I read the documentation : https://spacy.io/api/cli#train

But I don't really understand how to use the JSON file obtained from the data-to-spacy command in Prodigy. I'd like to configure my own custom NER model, and maybe reuse an already existing language model along. Can you help ?

Thanks.

Hi! If you're using spaCy v2, you can provide it directly as an argument to spacy train: https://v2.spacy.io/api/cli#train

If you're using spaCy v3, you can convert it to the new binary .spacy format using spacy convert: https://spacy.io/api/cli#convert You can then provide the path in your config or via the CLI overrides --paths.train and --paths.dev. See the documentation here for how to get started: https://spacy.io/usage/training#quickstart

Hi Ines,

Thanks for your quick reply. Is it mandatory to provide development data for evaluation ? I have troubles running the command, as I previously said.
Could you provide a further explanation for obtaining a NER custom model from the data-to-spacy output (in JSON) ? I used ner.manual to annotate data.
I don't understand the documentation, it's the first time I'm training my own NER model.

Thanks

(maybe an example of a command line would be clearer, sorry)

Hi Sebastien,

Which version of spaCy are you using?

To quickly answer this question in the meantime:

Yes. Otherwise, there's nothing to evaluate the model on. (If you're training a model, you typically want to know how accurate it is and that's done by running it over annotated examples it hasn't seen during training. That data shouldn't change, so you can meaningfully compare results over time and see if your model is improving.) You can create your development data by shuffling and splitting your training data, and hold back between 20 and 50% of your data, depending on the number of examples. In Prodigy, you can also create a separate dataset just for evaluation and then export that separately.

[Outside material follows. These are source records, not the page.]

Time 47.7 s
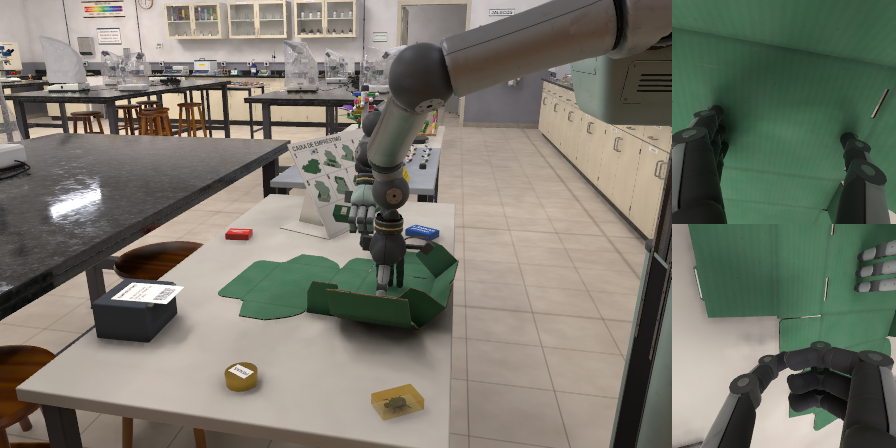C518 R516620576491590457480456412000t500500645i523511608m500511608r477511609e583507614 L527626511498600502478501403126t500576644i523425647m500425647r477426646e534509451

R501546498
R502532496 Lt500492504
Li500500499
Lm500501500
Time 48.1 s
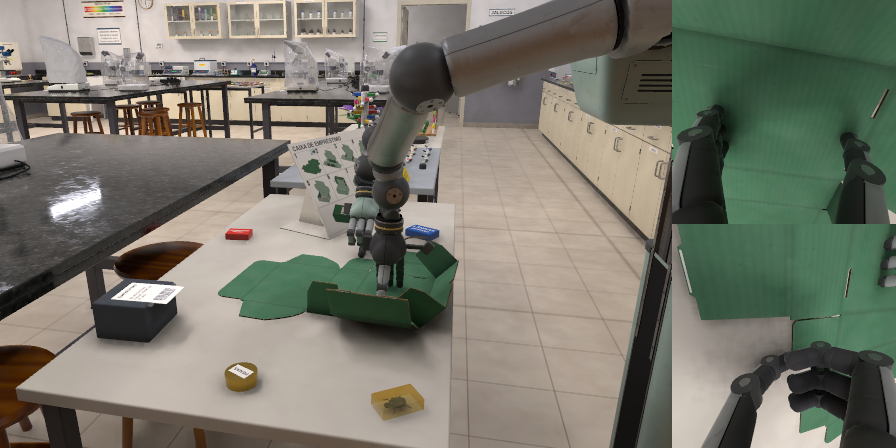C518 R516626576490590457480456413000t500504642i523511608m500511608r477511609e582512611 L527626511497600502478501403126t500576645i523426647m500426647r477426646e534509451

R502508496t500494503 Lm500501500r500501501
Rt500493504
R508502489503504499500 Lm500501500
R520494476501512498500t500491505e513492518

Hi Sofie. I'm still using SpaCy v.2 and I would like to migrate to SpaCy v3.

I understand, Ines. How do you automate that process ? Should I create the development data with a specific command line ? If I understand correctly, the development data shall also be annotated and that annotation would be like a gold standard ? Am I right ? And the development data is then used to test if the model finds the correct entities "blindly" ? So during the training process we test the capacity of the model to generalize ?

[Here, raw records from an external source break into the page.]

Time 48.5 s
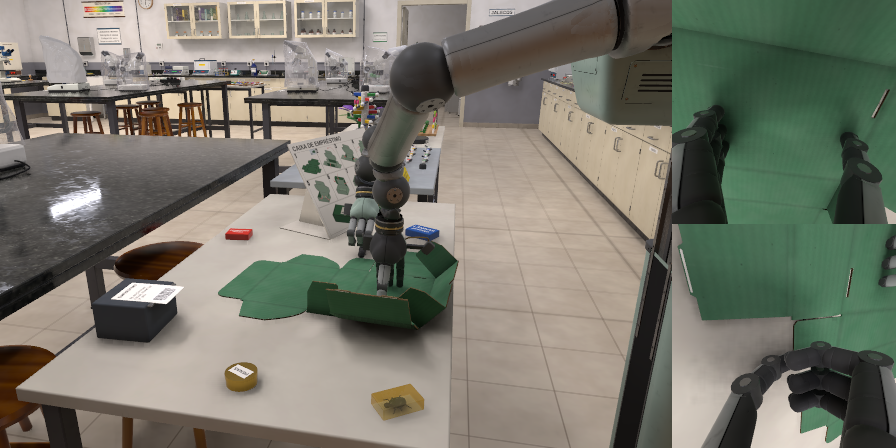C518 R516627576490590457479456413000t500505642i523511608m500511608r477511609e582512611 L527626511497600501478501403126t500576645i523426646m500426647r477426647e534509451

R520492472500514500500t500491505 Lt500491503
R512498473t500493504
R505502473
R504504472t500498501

If you're using spaCy v2, the commands could look like this:

python -m prodigy data-to-spacy ./train.json ./dev.json --lang en --ner your_ner_dataset --eval-split 0.5
python -m spacy train en ./output ./train.json ./dev.json

The first command will export your dataset (your_ner_dataset – you'll obviously need to replace that with your dataset name) and split it into the training and evaluation portion. The --eval-split lets you control how many examples are split off for the evaluation set, e.g. 0.5 for 50%. If you leave out the path to the development dataset, Prodigy will export only one single file.

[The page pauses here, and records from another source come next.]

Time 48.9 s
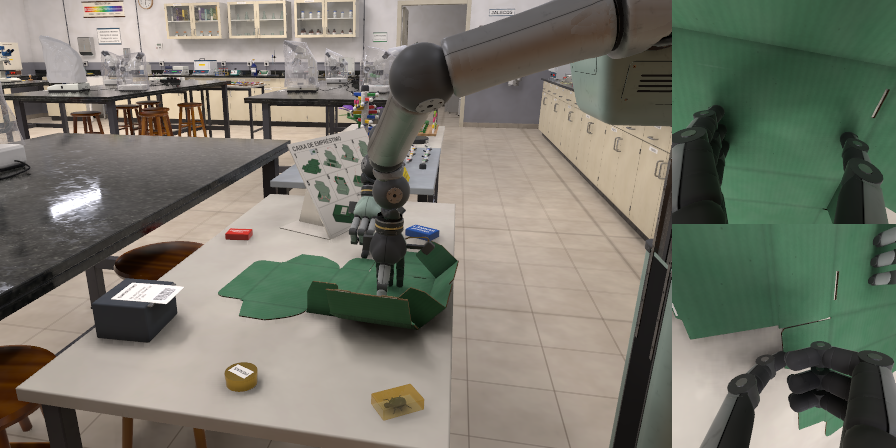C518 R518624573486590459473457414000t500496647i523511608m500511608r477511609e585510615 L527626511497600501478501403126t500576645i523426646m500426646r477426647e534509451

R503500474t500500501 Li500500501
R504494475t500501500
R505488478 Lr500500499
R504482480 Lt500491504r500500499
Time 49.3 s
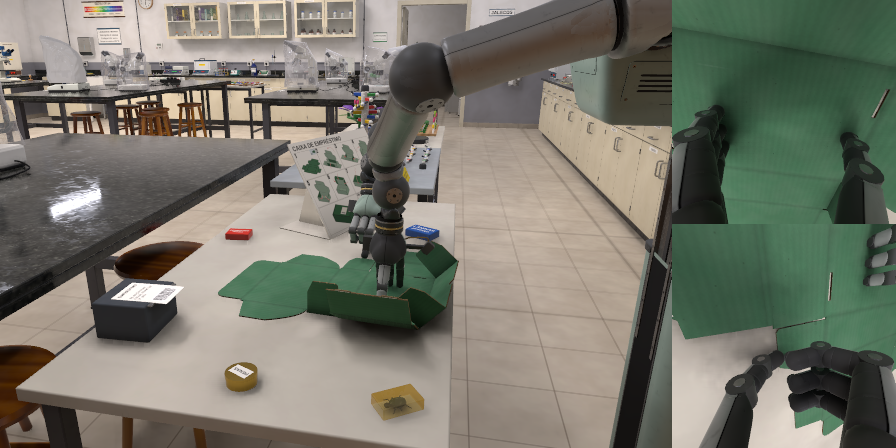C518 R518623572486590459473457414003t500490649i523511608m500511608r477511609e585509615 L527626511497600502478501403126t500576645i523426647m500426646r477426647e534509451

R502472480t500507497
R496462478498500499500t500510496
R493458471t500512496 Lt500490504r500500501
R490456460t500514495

Yes, exactly. The data you evaluate on should be representative of your training data (and obviously what your model will see at runtime). So one way to create that data is to shuffle all examples you've annotated and then separate it into two portions. Another option would be to annotate two datasets in Prodigy: a training dataset (that you can keep adding more examples to), and an evaluation dataset (that doesn't change). This way, you can keep evaluating on the exact same data, which means that you can compare the results across your experiments and as your training data changes.

It's much clearer, thanks for your detailed explanation !

I thought it was common to have a train, validation and test split. Is this possible with the data-to-spacy function? Because here only a train (train.json) and validation (dev.json) dataset is created?